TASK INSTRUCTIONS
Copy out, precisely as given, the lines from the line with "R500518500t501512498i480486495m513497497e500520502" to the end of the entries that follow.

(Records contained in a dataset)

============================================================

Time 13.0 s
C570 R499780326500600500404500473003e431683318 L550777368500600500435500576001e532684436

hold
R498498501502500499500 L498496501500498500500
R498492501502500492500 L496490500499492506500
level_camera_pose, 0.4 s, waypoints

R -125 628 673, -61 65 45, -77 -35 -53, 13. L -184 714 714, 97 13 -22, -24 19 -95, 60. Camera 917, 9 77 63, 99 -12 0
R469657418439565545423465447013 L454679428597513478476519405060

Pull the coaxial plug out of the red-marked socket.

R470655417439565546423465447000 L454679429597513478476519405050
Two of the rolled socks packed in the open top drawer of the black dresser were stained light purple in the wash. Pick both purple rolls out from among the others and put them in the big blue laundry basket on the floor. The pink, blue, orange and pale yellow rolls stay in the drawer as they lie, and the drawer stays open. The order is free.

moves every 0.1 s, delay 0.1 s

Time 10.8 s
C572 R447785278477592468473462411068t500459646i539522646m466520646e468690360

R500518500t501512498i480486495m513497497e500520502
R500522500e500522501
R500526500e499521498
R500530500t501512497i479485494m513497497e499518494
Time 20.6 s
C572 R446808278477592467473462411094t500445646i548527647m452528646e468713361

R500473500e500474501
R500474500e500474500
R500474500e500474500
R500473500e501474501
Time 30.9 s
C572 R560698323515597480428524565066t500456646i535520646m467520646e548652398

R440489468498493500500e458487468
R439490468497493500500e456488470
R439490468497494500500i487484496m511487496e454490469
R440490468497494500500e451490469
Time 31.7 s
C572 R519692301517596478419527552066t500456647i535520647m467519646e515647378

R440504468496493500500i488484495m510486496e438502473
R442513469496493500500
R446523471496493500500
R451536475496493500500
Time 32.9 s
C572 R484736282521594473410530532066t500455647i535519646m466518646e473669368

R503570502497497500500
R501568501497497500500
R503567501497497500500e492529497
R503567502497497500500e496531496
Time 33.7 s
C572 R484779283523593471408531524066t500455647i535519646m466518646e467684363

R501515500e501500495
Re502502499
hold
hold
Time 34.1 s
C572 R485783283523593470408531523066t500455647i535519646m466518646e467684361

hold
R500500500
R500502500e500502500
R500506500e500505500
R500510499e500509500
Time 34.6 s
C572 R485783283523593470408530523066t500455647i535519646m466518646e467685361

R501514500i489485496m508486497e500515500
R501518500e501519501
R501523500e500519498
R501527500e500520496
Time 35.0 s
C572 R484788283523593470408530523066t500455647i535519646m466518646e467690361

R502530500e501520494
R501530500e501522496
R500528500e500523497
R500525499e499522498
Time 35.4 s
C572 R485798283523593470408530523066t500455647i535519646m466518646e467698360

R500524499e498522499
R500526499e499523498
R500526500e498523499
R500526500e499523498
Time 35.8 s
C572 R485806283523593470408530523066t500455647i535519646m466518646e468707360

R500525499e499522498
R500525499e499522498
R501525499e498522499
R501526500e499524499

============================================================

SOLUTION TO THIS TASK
R500518500t501512498i480486495m513497497e500520502
R500522500e500522501
R500526500e499521498
R500530500t501512497i479485494m513497497e499518494
Time 20.6 s
C572 R446808278477592467473462411094t500445646i548527647m452528646e468713361

R500473500e500474501
R500474500e500474500
R500474500e500474500
R500473500e501474501
Time 30.9 s
C572 R560698323515597480428524565066t500456646i535520646m467520646e548652398

R440489468498493500500e458487468
R439490468497493500500e456488470
R439490468497494500500i487484496m511487496e454490469
R440490468497494500500e451490469
Time 31.7 s
C572 R519692301517596478419527552066t500456647i535520647m467519646e515647378

R440504468496493500500i488484495m510486496e438502473
R442513469496493500500
R446523471496493500500
R451536475496493500500
Time 32.9 s
C572 R484736282521594473410530532066t500455647i535519646m466518646e473669368

R503570502497497500500
R501568501497497500500
R503567501497497500500e492529497
R503567502497497500500e496531496
Time 33.7 s
C572 R484779283523593471408531524066t500455647i535519646m466518646e467684363

R501515500e501500495
Re502502499
hold
hold
Time 34.1 s
C572 R485783283523593470408531523066t500455647i535519646m466518646e467684361

hold
R500500500
R500502500e500502500
R500506500e500505500
R500510499e500509500
Time 34.6 s
C572 R485783283523593470408530523066t500455647i535519646m466518646e467685361

R501514500i489485496m508486497e500515500
R501518500e501519501
R501523500e500519498
R501527500e500520496
Time 35.0 s
C572 R484788283523593470408530523066t500455647i535519646m466518646e467690361

R502530500e501520494
R501530500e501522496
R500528500e500523497
R500525499e499522498
Time 35.4 s
C572 R485798283523593470408530523066t500455647i535519646m466518646e467698360

R500524499e498522499
R500526499e499523498
R500526500e498523499
R500526500e499523498
Time 35.8 s
C572 R485806283523593470408530523066t500455647i535519646m466518646e468707360

R500525499e499522498
R500525499e499522498
R501525499e498522499
R501526500e499524499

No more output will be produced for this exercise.